The possibility that citizen children deported with their immigrant parents could return to Ireland at a future date and sue the State for violating their constitutional rights was raised at an Oireachtas committee yesterday.
What would happen such people was one of many questions which remain unanswered following a recent landmark Supreme Court ruling, according to a national network of asylum-seeker, refugee and immigrant support groups.
Mr Jean-Pierre Eyanga from Integrating Ireland called for a moratorium on deportations pending clarification of the conditions and criteria of implementing the judgment.
The justice committee of the Joint Committee on Justice, Equality, Defence and Women's Rights is considering last January's Supreme Court decision that non-EU immigrants are not automatically entitled to live in this country by virtue of being parents of children born here, who are automatically entitled to citizenship.

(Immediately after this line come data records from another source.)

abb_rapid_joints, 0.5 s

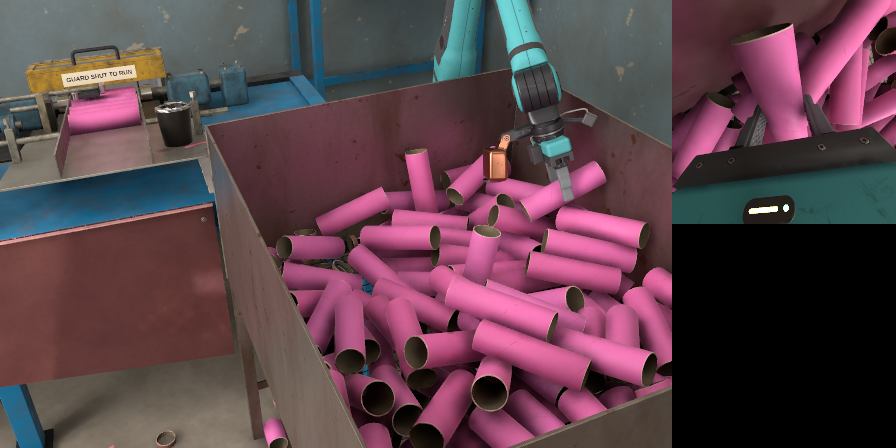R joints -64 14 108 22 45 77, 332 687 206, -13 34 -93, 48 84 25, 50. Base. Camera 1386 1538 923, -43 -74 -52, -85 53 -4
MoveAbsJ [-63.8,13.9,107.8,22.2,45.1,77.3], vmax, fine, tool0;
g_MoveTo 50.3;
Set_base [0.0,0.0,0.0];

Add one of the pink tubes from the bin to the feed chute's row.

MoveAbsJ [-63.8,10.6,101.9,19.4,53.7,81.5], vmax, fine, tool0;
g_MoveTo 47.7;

The ruling could have implications for thousands of other non-nationals who have applications for residency pending, as well as their citizen children. In the wake of the judgment, the Department of Justice ended the practice of accepting residency applications from non-EU national parents of Irish citizens.

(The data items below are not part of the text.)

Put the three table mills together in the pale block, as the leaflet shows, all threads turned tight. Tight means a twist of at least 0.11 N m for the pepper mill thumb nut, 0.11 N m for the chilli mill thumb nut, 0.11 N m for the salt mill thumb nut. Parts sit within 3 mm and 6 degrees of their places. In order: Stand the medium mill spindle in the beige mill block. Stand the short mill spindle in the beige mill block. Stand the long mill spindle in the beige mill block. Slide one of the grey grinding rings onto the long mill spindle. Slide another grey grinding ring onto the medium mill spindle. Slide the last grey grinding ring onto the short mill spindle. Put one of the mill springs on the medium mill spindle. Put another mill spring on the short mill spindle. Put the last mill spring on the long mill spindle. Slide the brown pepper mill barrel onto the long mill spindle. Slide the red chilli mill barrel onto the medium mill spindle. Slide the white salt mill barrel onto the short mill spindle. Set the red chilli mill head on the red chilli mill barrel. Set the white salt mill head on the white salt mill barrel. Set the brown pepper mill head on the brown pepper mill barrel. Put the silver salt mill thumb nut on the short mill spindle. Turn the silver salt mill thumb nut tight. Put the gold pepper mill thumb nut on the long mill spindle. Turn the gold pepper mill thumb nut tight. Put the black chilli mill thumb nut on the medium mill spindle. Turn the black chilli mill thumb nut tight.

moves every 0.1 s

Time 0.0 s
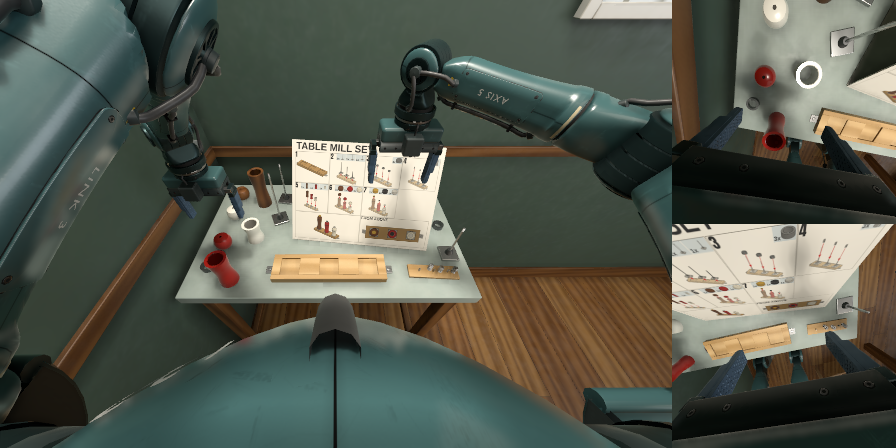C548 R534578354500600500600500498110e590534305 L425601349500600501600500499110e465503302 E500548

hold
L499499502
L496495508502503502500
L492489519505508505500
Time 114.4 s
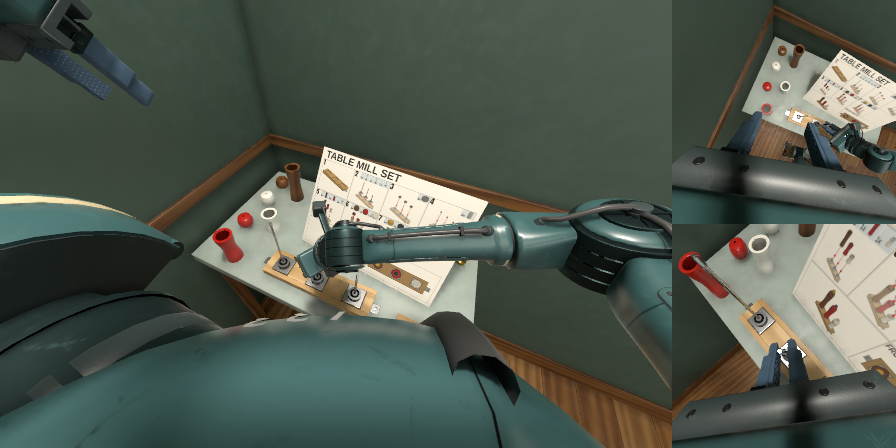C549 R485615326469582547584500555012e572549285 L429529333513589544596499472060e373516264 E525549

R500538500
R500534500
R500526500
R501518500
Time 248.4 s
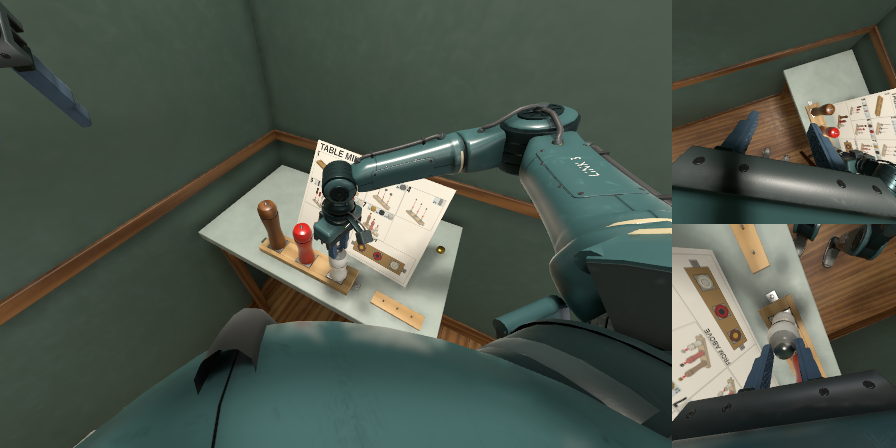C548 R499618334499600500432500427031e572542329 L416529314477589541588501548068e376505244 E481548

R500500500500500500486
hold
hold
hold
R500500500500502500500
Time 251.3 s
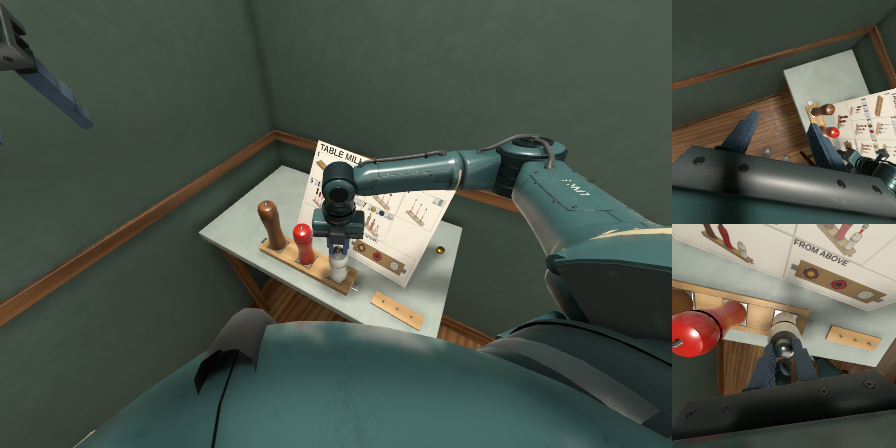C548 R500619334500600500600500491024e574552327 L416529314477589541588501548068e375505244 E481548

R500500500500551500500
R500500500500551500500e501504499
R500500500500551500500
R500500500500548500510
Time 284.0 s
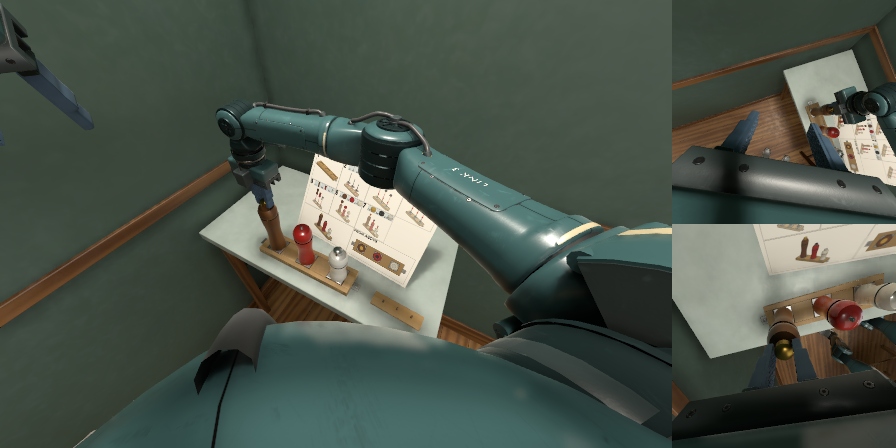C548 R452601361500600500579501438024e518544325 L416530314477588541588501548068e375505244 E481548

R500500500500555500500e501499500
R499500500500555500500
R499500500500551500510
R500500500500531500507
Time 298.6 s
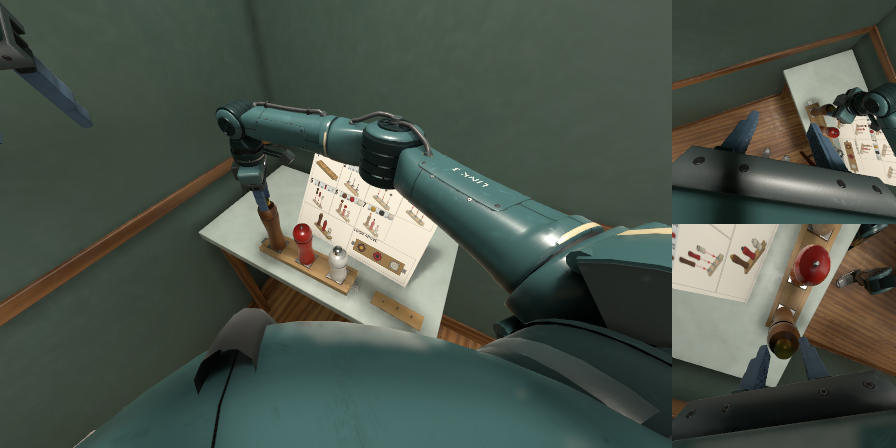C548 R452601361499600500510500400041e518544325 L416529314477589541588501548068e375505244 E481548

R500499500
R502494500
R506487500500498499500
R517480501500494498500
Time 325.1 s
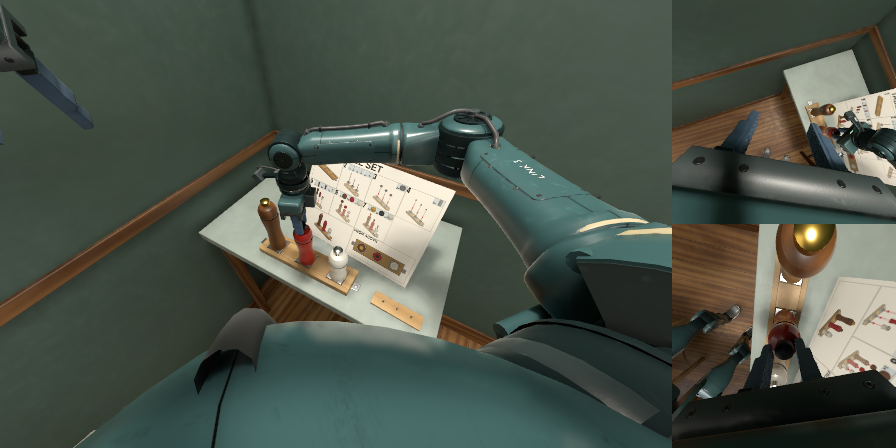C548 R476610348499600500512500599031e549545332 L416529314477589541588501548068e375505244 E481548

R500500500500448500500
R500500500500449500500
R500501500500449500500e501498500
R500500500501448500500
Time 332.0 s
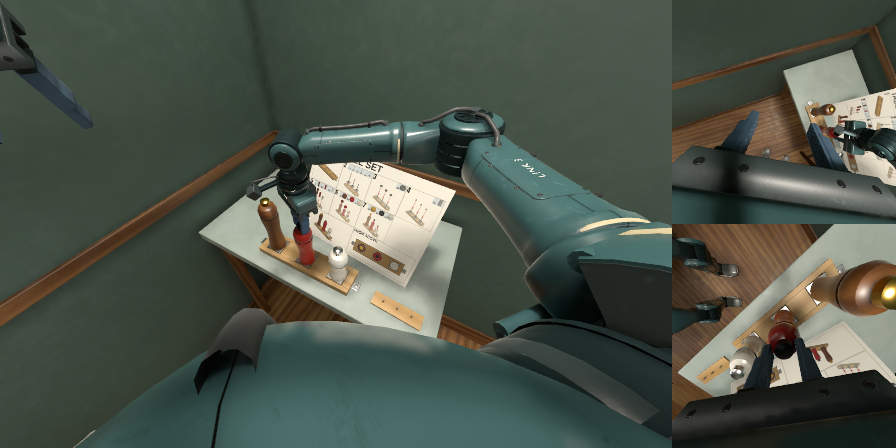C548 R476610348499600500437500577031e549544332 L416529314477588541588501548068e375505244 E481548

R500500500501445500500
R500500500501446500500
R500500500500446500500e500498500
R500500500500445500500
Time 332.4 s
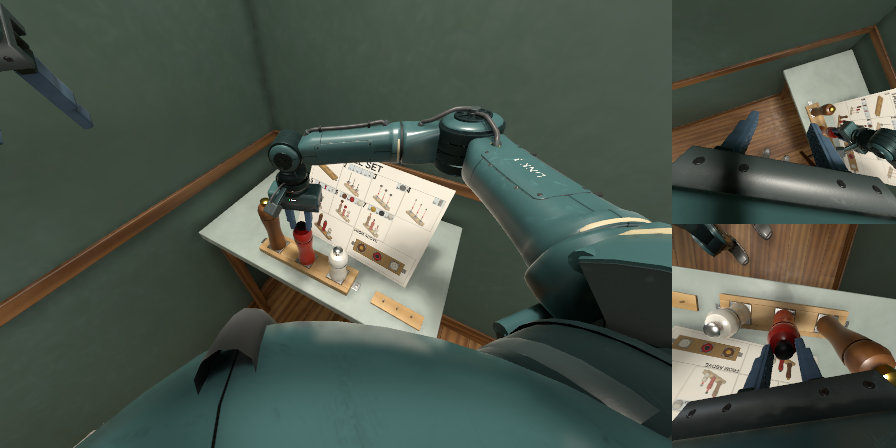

Mr Eyanga said people who applied for residency before the Supreme Court judgment should be granted it. Those who will have Irish citizen children in the future should also be allowed to apply for residency.
"So many questions related to the protection of the children's rights, which should be the priority of priorities, still remain without answers," he said.
These included the question of what would happen if authorities in the parents' native countries where the children were deported to would not allow them enter if they did not have valid visas. He asked whether there was any mechanism set up by the Department of Justice to make sure that "another class of excluded and discriminated against citizen is not created".
Mr Eyanga also asked what guarantee the Department had to protect these children's rights abroad, since they could be submitted to human rights abuses such as female genital mutilation and lack of freedom to practise religion in their parents' countries.
"What would happen if in future teenagers who are deported with their parents come back in Ireland and sue the State for violations of constitutional rights?" he asked.
Mr Eyanga, who is himself a refugee from the Democratic Republic of Congo, described the humiliations, stress, fear and question marks experienced by people seeking asylum. "Your two feet are not on the ground. You can't either plan anything or make any important decision for yourself or your family," he said. "Somebody else directs your life and makes decisions that affect you and your family, now and in the future."
Mr Eyanga said Ireland was "very racist" when he came here in 1997.